5. The automated formulation design system for determining tablet and capsulation formulations according to claim 1, wherein said individual materials are represented by means of byte type functional coefficients, when mapped onto each face or an edge or a vertex of a meshwork polyhedron.
6. The automated formulation design system for determining tablet and capsulation formulations according to claim 1, wherein for said combination all material attributes from the simulated mixture or mixtures thereof are storable by means of the voxel.
7. The automated formulation design system for determining tablet and capsulation formulations according to claim 1, wherein the combinations are usable in diffusion simulation.
8. The automated formulation design system for determining tablet and capsulation formulations according to claim 1, wherein the combinations are usable in dissolution simulation.
9. The automated formulation design system for determining tablet and capsulation formulations according to claim 1, wherein the combinations are usable in disintegration simulations.
10. The automated formulation design system for determining tablet and capsulation formulations according to claim 1, wherein the combinations are usable in swelling simulation.

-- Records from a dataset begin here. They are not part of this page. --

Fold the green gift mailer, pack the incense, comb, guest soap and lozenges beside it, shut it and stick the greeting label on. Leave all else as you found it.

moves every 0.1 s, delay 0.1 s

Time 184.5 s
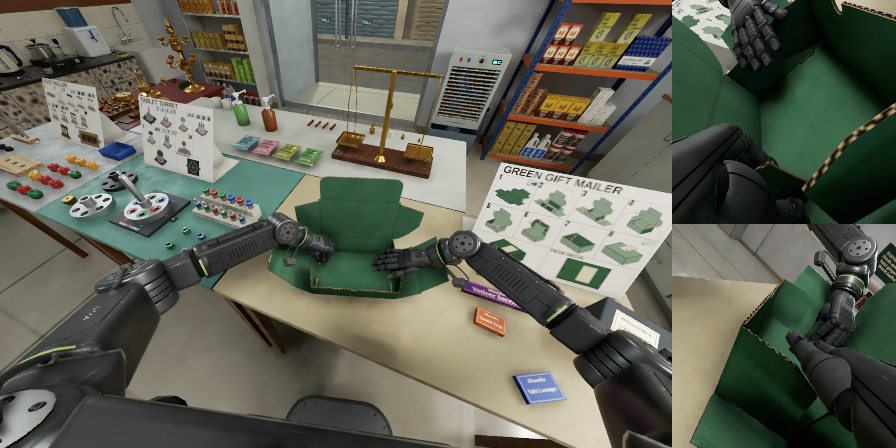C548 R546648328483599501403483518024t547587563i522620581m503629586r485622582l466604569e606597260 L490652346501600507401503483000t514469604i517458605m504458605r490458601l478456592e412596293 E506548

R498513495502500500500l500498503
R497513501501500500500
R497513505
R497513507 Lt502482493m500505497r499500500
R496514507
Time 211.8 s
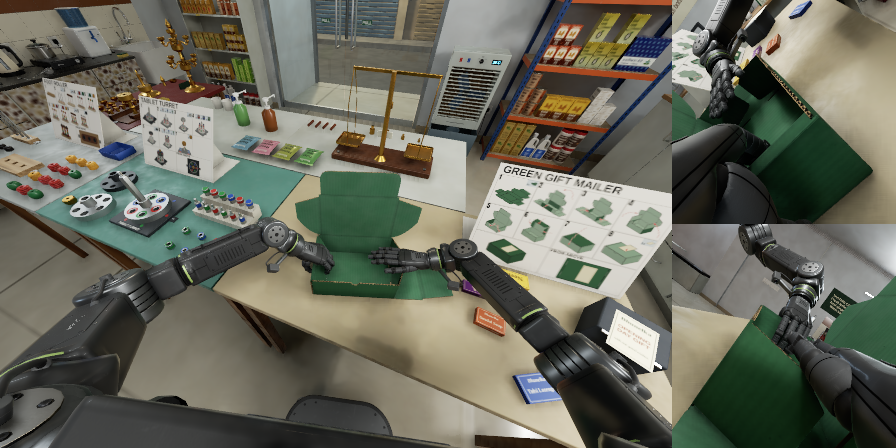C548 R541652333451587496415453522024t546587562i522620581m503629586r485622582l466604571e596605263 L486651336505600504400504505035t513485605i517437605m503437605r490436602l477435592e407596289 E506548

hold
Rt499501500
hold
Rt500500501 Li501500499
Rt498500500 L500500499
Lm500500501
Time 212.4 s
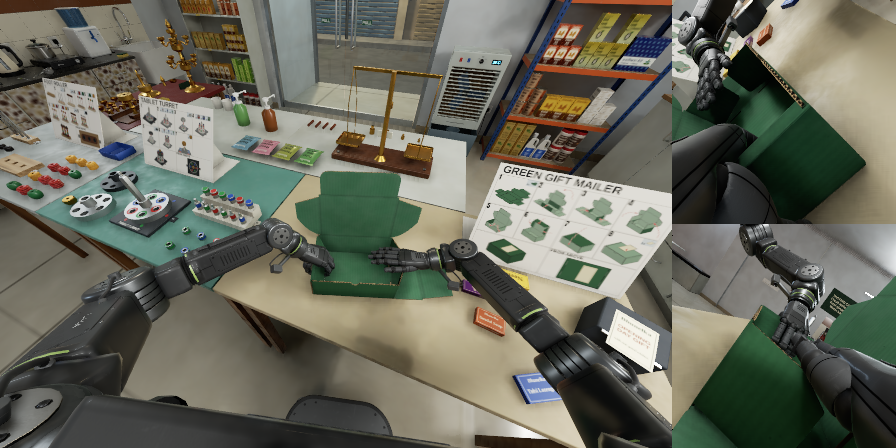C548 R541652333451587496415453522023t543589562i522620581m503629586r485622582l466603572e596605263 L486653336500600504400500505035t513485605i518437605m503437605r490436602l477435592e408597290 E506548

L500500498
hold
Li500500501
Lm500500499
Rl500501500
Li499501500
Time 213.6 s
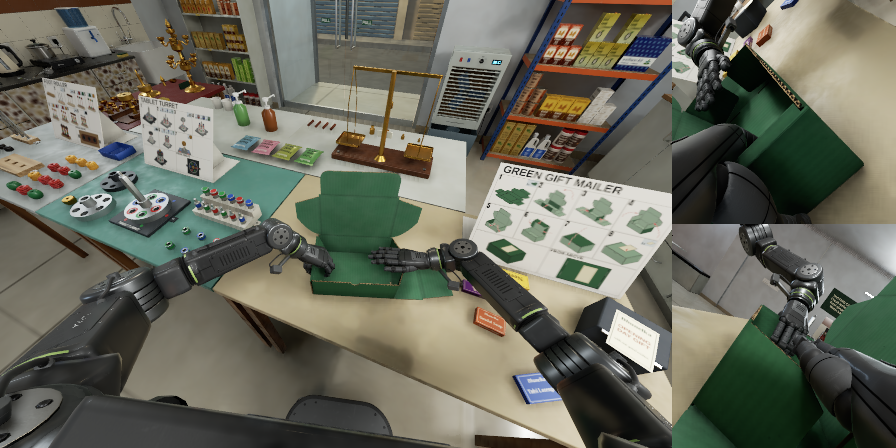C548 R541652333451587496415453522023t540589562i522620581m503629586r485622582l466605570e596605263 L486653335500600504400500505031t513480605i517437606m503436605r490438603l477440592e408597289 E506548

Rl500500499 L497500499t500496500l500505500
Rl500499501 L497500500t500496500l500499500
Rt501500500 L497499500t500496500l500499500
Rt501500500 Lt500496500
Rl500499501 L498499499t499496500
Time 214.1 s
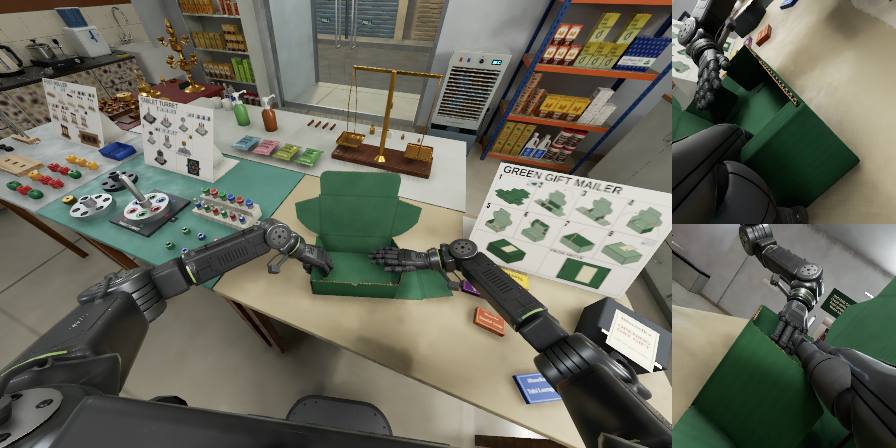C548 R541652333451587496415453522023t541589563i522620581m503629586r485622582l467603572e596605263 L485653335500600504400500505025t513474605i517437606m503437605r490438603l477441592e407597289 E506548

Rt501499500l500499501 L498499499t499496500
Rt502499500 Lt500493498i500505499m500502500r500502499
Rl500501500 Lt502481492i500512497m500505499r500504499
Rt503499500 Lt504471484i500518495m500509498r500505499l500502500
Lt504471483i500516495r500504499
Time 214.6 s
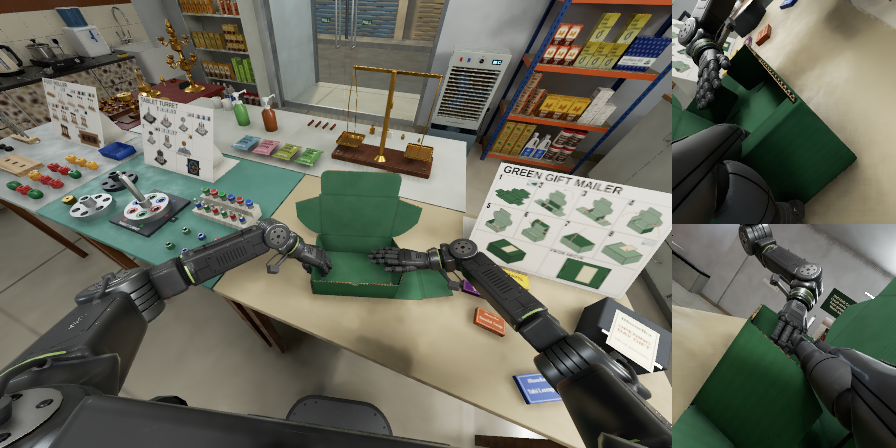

11. The automated formulation design system for determining tablet and capsulation formulations according to claim 1, wherein the combinations are usable in compression simulation.
12. The automated formulation design system for determining tablet and capsulation formulations according to claim 1, wherein the combinations are usable in post-compressive stress distribution and lamination/capping simulation.
13. The automated formulation design system for determining tablet and capsulation formulations according to claim 1, wherein for the simulation and development of a targeted tablet or capsule formulation achieving a targeted release profile in simulated body fluids, the system comprises a calibration module calibrating the simulation environment and the system to match real-world behavior of substances and processes, wherein the formulation is developed by means of the calibrated simulation environment.